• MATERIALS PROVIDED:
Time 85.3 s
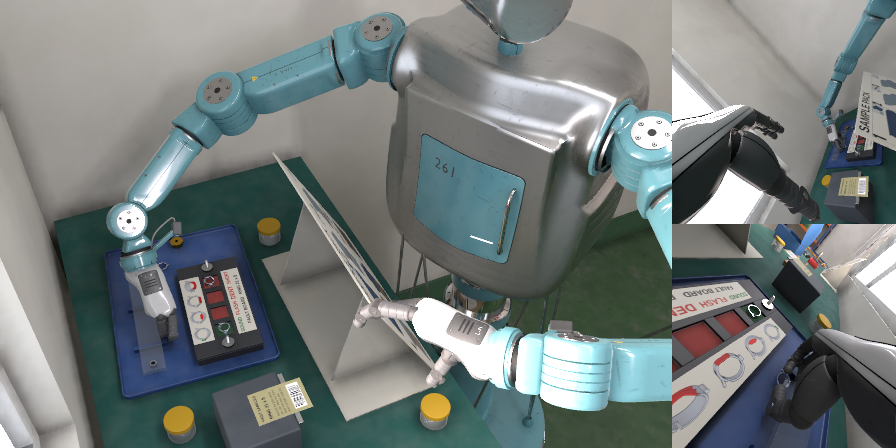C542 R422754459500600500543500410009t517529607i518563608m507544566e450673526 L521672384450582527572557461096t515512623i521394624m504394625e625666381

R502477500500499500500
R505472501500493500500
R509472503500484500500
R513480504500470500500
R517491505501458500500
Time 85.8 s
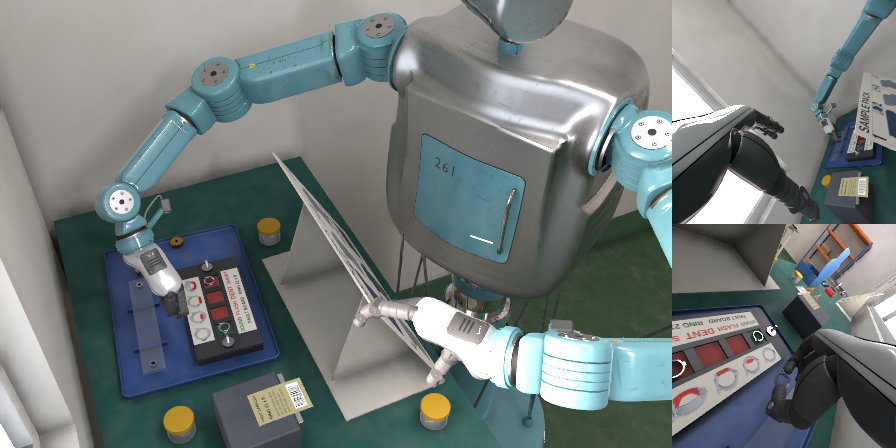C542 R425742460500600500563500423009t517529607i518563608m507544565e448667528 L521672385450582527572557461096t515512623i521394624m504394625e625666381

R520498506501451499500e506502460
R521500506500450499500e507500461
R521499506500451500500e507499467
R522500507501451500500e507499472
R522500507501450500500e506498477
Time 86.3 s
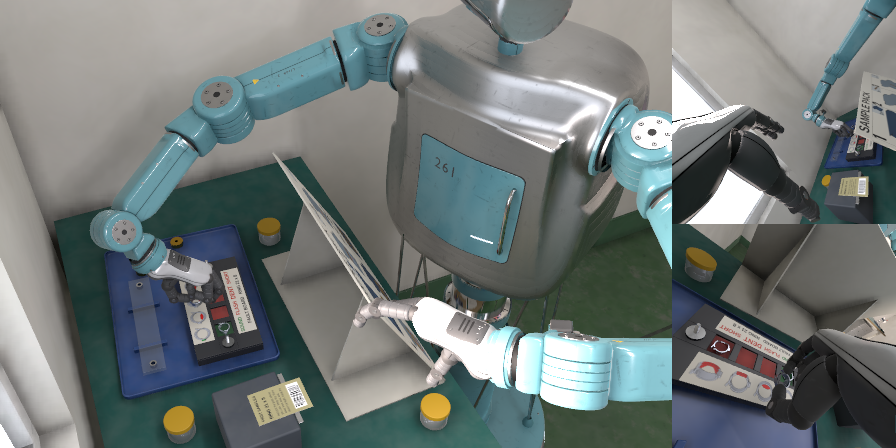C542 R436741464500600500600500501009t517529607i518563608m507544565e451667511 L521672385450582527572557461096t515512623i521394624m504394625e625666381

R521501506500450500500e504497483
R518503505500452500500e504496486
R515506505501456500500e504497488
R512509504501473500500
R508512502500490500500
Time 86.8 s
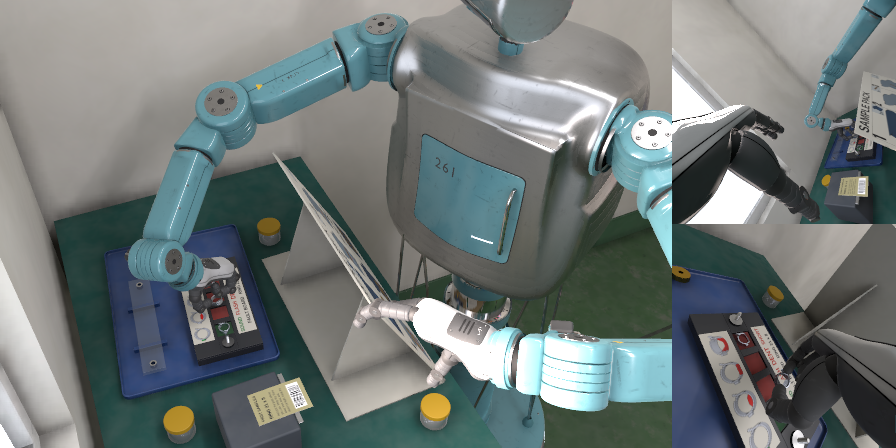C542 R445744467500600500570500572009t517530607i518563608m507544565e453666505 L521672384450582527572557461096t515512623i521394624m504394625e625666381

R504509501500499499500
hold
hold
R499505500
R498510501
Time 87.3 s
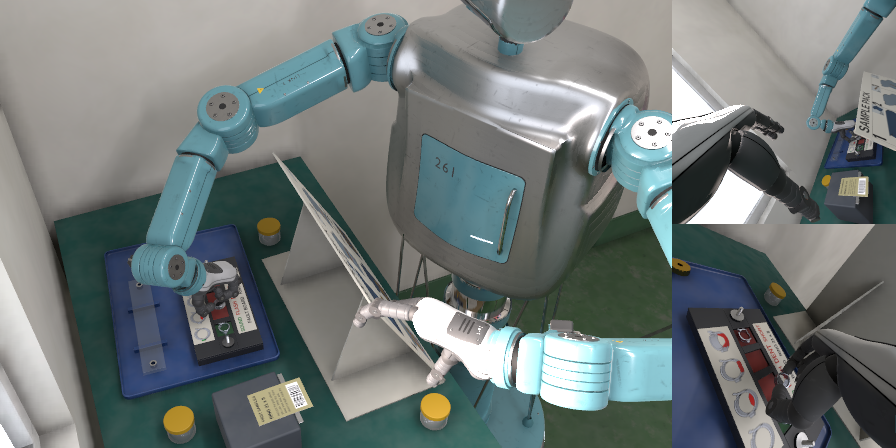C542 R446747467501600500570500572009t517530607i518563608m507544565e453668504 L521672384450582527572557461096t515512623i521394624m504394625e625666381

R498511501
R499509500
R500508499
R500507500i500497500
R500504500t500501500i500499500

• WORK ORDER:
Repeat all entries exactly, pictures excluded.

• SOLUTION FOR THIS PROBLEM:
Time 85.3 s
C542 R422754459500600500543500410009t517529607i518563608m507544566e450673526 L521672384450582527572557461096t515512623i521394624m504394625e625666381

R502477500500499500500
R505472501500493500500
R509472503500484500500
R513480504500470500500
R517491505501458500500
Time 85.8 s
C542 R425742460500600500563500423009t517529607i518563608m507544565e448667528 L521672385450582527572557461096t515512623i521394624m504394625e625666381

R520498506501451499500e506502460
R521500506500450499500e507500461
R521499506500451500500e507499467
R522500507501451500500e507499472
R522500507501450500500e506498477
Time 86.3 s
C542 R436741464500600500600500501009t517529607i518563608m507544565e451667511 L521672385450582527572557461096t515512623i521394624m504394625e625666381

R521501506500450500500e504497483
R518503505500452500500e504496486
R515506505501456500500e504497488
R512509504501473500500
R508512502500490500500
Time 86.8 s
C542 R445744467500600500570500572009t517530607i518563608m507544565e453666505 L521672384450582527572557461096t515512623i521394624m504394625e625666381

R504509501500499499500
hold
hold
R499505500
R498510501
Time 87.3 s
C542 R446747467501600500570500572009t517530607i518563608m507544565e453668504 L521672384450582527572557461096t515512623i521394624m504394625e625666381

R498511501
R499509500
R500508499
R500507500i500497500
R500504500t500501500i500499500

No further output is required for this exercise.